I. Hintergrund und Zielsetzung

Menschen mit Behinderungen sind rund doppelt so häufig und wesentlich länger erwerbslos als Menschen ohne Behinderungen (Bundesagentur für Arbeit, 2015). Mangelnde Teilhabe an der Arbeitswelt kann die Beeinträchtigung sozialer Teilhabe zur Folge haben (Paul & Batinic, 2010). Der Zugang und der Wiedereinstieg in die Erwerbsarbeit sind daher maßgebliche Ziele, sowohl der medizinischen als auch der beruflichen Rehabilitation. Eine von Rehabilitandinnen und Rehabilitanden häufig gestellte Frage ist, ob und in welcher Form sie im Bewerbungsprozess auf ihre Behinderung hinweisen sollten.

Die Diskriminierung von Bewerber*innen mit Behinderungen wurde bereits in Großbritannien (Fry et al., 1986; Graham et al., 1990), Frankreich (Ravaud et al., 1992), den Niederlanden (Gras et al., 1996) und China (Pearson et al., 2003) getestet.

Ziel des durchgeführten Feldexperiments ist die Untersuchung möglicher Diskriminierung im Bewerbungsprozess in Deutschland. Die Ergebnisse können Anregungen für Forschungs- und Handlungsbedarf in einem wenig untersuchten Feld der Rehabilitationswissenschaften geben.

II. Methode

Um mögliche Diskriminierung im Bewerbungsprozess zu untersuchen, wurde die Methode des correspondence testing gewählt. Das Grundkonzept des correspondence testing besteht darin, einem Unternehmen jeweils eine Bewerbung von zwei fiktiven Personen zu senden, deren Qualifikationen identisch sind. Der einzige Unterschied der Bewerber*innen besteht darin, dass eine/einer der beiden einer vermeintlich benachteiligten Personengruppe angehört.

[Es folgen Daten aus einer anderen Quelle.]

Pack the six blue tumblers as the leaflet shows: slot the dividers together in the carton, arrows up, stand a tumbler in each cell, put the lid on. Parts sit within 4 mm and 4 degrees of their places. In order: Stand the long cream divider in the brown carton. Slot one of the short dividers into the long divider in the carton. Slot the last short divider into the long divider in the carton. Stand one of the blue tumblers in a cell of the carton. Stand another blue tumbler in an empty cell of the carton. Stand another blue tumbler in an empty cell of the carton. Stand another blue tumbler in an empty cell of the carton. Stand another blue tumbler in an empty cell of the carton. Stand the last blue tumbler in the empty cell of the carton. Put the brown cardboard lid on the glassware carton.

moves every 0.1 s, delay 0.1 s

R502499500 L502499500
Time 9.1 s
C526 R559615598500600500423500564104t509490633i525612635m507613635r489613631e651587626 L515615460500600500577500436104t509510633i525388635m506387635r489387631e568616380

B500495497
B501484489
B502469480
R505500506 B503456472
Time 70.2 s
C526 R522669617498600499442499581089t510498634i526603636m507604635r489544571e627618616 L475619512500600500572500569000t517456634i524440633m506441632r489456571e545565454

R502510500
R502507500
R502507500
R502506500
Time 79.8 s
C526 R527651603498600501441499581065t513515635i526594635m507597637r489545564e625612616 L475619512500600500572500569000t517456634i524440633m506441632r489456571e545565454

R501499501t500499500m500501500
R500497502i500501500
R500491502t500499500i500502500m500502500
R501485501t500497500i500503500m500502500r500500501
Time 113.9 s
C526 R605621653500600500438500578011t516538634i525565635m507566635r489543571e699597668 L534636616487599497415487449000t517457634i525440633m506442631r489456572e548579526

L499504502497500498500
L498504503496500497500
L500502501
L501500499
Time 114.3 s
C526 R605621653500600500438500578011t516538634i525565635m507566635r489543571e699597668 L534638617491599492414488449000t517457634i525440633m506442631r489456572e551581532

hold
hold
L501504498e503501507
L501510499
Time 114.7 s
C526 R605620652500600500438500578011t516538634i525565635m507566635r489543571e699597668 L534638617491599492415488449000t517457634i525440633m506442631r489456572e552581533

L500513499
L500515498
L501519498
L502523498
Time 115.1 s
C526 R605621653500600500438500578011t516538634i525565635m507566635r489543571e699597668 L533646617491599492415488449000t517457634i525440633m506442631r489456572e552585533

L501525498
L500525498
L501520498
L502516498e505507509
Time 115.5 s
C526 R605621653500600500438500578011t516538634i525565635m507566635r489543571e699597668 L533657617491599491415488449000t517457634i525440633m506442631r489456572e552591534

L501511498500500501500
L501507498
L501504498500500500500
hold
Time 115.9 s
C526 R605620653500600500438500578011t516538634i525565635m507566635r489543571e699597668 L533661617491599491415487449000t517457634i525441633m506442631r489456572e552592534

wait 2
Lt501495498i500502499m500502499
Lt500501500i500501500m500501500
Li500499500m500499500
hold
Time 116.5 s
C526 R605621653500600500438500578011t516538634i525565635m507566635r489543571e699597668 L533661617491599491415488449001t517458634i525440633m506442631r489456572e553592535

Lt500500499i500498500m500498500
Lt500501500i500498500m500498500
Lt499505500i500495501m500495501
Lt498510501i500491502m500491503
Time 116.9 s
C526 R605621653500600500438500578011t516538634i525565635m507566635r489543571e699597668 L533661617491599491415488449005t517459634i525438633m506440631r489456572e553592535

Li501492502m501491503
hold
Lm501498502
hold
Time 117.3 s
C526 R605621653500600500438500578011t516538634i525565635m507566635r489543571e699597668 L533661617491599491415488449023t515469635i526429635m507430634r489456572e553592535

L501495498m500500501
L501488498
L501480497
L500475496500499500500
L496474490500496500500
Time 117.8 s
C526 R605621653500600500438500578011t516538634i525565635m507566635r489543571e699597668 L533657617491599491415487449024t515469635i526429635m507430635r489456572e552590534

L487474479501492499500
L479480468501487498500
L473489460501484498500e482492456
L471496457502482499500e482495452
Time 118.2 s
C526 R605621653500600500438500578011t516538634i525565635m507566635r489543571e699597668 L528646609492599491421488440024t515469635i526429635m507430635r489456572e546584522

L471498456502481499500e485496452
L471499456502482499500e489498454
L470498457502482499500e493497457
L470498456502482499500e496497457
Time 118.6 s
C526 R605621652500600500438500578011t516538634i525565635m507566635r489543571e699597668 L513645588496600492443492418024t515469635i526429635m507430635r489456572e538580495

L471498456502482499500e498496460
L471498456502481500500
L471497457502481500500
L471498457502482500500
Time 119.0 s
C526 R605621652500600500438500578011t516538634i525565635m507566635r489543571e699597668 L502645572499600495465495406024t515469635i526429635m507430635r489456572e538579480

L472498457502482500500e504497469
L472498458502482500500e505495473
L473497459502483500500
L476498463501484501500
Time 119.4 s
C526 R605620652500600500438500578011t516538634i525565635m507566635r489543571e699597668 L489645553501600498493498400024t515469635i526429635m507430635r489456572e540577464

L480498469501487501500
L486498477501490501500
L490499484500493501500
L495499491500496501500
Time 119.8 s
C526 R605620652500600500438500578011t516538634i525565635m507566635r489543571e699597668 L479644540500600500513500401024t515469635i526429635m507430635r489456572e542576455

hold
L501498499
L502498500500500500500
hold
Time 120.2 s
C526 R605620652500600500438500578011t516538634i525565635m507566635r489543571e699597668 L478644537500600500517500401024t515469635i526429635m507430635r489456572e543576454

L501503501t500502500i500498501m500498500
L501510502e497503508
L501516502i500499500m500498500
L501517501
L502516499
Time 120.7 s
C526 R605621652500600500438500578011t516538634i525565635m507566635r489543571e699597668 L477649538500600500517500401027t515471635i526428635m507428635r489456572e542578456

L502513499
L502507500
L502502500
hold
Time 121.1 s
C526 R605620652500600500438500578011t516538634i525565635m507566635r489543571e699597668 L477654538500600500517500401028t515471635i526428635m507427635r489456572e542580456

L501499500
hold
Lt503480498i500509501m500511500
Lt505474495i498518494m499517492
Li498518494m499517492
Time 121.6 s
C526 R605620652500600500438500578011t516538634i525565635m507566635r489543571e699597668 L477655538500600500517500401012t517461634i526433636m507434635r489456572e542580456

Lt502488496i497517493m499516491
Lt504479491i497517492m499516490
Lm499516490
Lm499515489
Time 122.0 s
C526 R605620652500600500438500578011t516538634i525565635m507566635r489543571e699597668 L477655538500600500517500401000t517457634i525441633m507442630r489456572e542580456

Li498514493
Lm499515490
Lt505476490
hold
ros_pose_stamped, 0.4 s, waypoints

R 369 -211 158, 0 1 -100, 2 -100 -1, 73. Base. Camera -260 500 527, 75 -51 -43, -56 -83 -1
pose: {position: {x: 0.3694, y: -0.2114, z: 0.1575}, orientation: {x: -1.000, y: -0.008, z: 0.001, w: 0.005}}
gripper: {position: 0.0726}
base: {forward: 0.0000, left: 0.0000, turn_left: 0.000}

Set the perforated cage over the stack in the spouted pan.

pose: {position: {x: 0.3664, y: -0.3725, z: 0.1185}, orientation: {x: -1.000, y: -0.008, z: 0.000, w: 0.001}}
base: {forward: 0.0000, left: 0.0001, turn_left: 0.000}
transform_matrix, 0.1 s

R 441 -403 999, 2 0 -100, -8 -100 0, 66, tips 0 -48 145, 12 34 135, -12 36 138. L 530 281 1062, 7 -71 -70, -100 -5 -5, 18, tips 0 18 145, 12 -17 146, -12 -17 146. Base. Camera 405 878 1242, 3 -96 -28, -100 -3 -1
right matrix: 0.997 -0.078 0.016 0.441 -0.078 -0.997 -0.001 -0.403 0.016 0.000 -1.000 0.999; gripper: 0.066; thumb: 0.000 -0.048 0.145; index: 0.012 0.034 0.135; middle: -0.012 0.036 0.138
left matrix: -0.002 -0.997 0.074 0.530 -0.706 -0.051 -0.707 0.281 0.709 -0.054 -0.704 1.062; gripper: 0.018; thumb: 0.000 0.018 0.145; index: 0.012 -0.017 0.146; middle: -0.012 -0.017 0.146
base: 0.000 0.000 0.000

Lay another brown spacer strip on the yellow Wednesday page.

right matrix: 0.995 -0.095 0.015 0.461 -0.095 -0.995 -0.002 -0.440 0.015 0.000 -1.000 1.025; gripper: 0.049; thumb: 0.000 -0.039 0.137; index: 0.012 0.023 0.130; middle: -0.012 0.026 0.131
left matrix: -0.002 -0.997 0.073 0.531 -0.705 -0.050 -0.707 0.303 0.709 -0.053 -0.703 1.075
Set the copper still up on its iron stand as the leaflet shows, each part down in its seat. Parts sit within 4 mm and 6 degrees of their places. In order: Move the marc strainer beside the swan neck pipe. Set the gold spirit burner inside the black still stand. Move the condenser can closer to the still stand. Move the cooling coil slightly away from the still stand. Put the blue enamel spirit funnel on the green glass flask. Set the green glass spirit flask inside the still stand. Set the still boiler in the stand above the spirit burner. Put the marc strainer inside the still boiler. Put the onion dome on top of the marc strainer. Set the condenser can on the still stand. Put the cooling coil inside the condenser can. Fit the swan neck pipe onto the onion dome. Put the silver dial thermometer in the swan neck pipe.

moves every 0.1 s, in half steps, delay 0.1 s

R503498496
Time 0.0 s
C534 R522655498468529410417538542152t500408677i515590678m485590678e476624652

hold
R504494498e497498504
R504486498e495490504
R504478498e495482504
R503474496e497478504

In diesem Rahmen wurden im Sommer 2010 Praktikumsbewerbungen von jeweils zwei Studentinnen mit vergleichbaren Qualifikationen, vergleichbarem Bewerbungsanschreiben und vergleichbarem Foto an 76 Unternehmen der Personalberatung geschickt. Sie unterschieden sich lediglich darin, dass eine der beiden Bewerberinnen ihre Sehbehinderung im Anschreiben erwähnt.[1] Sie verdeutlicht darin jedoch auch, dass sie ihre Hilfsmittel, mit denen sie Texte und ähnliches lesen kann, zum Praktikum mitbringen würde und ihre Beschäftigung daher keinen organisatorischen Mehraufwand für das Unternehmen bedeuten würde.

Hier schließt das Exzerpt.